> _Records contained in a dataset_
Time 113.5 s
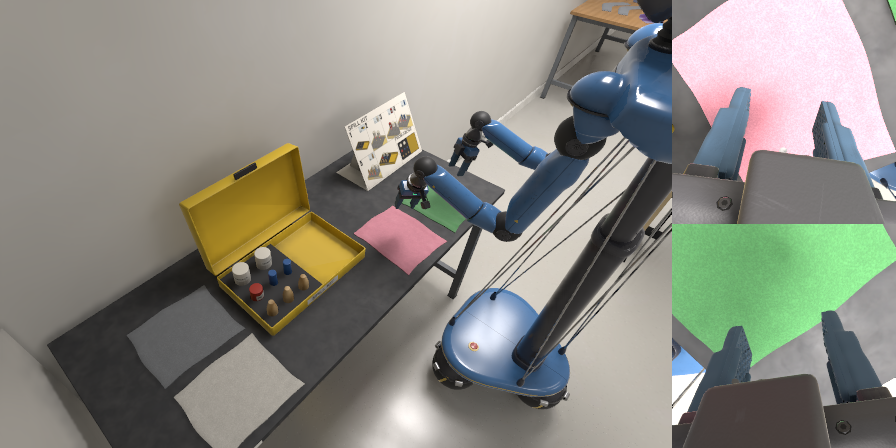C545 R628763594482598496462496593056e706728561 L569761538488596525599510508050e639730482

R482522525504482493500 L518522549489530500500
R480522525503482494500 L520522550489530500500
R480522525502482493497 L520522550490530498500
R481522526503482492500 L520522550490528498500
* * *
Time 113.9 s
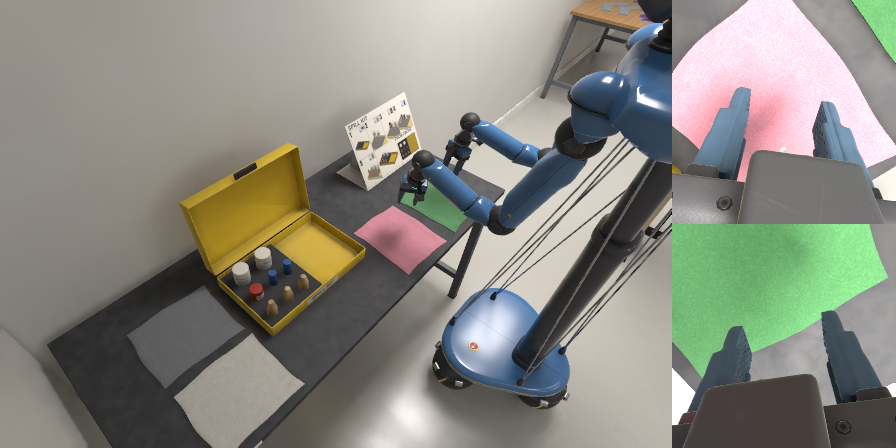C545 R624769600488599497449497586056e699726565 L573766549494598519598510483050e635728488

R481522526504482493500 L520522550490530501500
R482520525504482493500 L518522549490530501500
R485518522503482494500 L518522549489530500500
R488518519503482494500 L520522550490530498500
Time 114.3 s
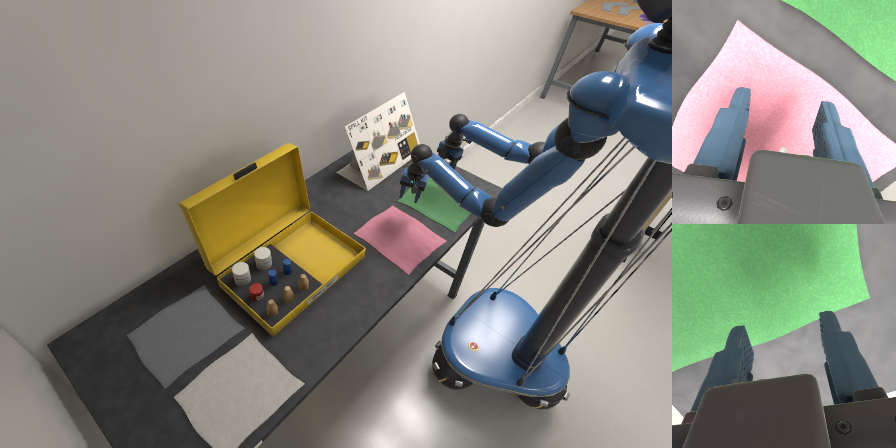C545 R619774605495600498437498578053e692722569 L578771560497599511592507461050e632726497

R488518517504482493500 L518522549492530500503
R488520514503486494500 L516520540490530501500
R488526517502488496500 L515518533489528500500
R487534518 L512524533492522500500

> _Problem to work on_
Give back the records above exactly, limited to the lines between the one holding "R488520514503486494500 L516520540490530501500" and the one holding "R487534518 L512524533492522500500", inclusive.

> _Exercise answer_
R488520514503486494500 L516520540490530501500
R488526517502488496500 L515518533489528500500
R487534518 L512524533492522500500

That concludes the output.